Wednesday, December 18, 2013

Now Here's An Interesting Idea

At a time when workers' rights are under constant attack, dangerous, Draconian, Orwellian and unconstitutional measures have been passed in Alberta that not only strip away the arbitration rights of public servants, but also limit their freedom of speech.

First, to the 'less contentious' of the two bills recently passed by Alison Redford's Conservative government. In Alberta, strikes by the Alberta Union of Provincial Employees, who have been without a contract since last March, are forbidden. However, recently passed Bill 46 removes the underpinnings enjoyed by most unions where strikes are prohibited: binding arbitration.
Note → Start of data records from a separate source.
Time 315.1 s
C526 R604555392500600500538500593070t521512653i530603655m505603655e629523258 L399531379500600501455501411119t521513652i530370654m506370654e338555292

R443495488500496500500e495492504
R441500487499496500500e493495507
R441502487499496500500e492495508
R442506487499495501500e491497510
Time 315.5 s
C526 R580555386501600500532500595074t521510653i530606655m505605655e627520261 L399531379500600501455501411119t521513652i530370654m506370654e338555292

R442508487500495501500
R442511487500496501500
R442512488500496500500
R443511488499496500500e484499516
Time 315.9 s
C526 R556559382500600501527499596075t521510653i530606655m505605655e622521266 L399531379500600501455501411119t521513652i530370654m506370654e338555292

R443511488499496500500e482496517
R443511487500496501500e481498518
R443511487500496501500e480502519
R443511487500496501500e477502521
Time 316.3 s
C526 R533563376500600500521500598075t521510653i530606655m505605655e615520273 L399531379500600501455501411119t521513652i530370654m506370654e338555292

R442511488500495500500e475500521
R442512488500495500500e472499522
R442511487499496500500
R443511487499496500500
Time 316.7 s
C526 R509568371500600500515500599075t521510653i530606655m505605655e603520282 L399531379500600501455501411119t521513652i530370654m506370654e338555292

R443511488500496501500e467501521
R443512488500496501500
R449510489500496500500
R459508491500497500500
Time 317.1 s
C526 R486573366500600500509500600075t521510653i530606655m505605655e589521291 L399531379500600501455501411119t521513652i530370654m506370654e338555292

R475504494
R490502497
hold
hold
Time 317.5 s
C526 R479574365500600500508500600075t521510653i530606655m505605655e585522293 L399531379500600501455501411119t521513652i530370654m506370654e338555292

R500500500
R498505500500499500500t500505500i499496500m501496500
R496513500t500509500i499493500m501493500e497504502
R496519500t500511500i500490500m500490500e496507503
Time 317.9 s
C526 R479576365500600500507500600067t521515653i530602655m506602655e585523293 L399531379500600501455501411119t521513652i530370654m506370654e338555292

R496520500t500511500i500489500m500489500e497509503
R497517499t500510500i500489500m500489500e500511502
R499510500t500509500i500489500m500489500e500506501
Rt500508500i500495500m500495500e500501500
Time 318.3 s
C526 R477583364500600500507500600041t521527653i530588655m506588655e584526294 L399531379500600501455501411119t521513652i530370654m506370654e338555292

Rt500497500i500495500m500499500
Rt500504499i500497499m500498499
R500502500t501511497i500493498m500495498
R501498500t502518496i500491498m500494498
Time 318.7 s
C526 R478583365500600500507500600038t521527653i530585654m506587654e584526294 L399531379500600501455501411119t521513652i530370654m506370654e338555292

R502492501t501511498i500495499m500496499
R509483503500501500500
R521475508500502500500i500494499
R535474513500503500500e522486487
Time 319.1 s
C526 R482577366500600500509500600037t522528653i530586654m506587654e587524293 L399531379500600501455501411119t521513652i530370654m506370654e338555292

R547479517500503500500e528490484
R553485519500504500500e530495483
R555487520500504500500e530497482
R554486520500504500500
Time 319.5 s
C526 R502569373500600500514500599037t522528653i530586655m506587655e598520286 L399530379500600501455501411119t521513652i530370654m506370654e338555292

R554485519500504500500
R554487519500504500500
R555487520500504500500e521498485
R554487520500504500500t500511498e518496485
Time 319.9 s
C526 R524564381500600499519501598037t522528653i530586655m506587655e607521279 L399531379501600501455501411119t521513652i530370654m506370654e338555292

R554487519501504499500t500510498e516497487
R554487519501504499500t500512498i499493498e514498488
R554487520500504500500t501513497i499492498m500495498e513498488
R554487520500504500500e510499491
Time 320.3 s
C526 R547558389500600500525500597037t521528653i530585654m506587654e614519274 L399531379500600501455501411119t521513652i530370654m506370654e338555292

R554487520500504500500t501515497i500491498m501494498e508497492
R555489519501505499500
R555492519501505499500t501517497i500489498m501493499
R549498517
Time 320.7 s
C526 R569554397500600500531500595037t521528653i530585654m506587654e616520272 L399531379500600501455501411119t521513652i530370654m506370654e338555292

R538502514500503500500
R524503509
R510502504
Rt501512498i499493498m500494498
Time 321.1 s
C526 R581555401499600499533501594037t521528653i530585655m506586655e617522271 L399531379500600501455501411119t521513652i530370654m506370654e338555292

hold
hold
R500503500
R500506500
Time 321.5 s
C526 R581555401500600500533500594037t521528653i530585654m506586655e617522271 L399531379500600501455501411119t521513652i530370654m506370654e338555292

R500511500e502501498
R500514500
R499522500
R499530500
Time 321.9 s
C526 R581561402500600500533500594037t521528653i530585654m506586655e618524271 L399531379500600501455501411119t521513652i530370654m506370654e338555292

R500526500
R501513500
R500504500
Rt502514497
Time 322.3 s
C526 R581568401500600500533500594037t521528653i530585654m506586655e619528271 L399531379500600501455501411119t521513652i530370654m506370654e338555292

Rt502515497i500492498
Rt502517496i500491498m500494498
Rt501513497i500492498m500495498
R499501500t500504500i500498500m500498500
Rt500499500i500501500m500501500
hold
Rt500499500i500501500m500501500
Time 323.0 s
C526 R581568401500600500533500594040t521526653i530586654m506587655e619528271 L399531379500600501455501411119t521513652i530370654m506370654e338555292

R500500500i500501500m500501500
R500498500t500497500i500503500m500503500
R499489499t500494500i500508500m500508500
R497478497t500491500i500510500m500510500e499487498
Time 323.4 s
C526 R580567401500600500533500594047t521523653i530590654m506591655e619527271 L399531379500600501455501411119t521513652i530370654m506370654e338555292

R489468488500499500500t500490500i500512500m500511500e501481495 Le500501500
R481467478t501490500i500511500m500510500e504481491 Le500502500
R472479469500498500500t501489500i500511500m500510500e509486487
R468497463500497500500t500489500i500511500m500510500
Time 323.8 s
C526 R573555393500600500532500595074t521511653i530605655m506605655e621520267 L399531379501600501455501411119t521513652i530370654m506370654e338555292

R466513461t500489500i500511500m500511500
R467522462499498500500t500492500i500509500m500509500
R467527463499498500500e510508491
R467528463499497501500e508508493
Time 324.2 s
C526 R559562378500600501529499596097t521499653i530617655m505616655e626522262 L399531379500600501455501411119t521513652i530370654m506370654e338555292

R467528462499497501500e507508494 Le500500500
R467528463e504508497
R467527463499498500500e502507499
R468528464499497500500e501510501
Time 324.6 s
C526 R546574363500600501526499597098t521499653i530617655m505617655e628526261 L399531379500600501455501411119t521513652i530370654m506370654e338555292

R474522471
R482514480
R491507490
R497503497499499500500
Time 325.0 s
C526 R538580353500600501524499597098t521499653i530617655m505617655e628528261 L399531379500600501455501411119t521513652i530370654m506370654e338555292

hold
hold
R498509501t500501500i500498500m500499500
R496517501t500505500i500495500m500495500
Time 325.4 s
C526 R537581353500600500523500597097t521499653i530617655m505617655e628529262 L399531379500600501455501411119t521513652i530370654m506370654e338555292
With the removal of that right, Redford's government will now be able to impose the following after the negotiation deadline of January 31:

... a legislated four-year deal with no increases over the first two years and one-per-cent increases in each of the next two would come into effect.

However, there are even more grievous measures contained in companion Bill 45, ostensibly legislation to introduce a more comprehensive range of measures that can be applied when there is an illegal strike or threat of an illegal strike that goes much further.

As noted at, the bill

... denies individuals the fundamental right to freedom of expression. Bill 45 introduces for the first time in Canada, a vague legal concept of "strike threat" which makes it illegal to canvass the opinion of "employees to determine whether they wish to strike" or to freely express a view which calls for or supports strike action.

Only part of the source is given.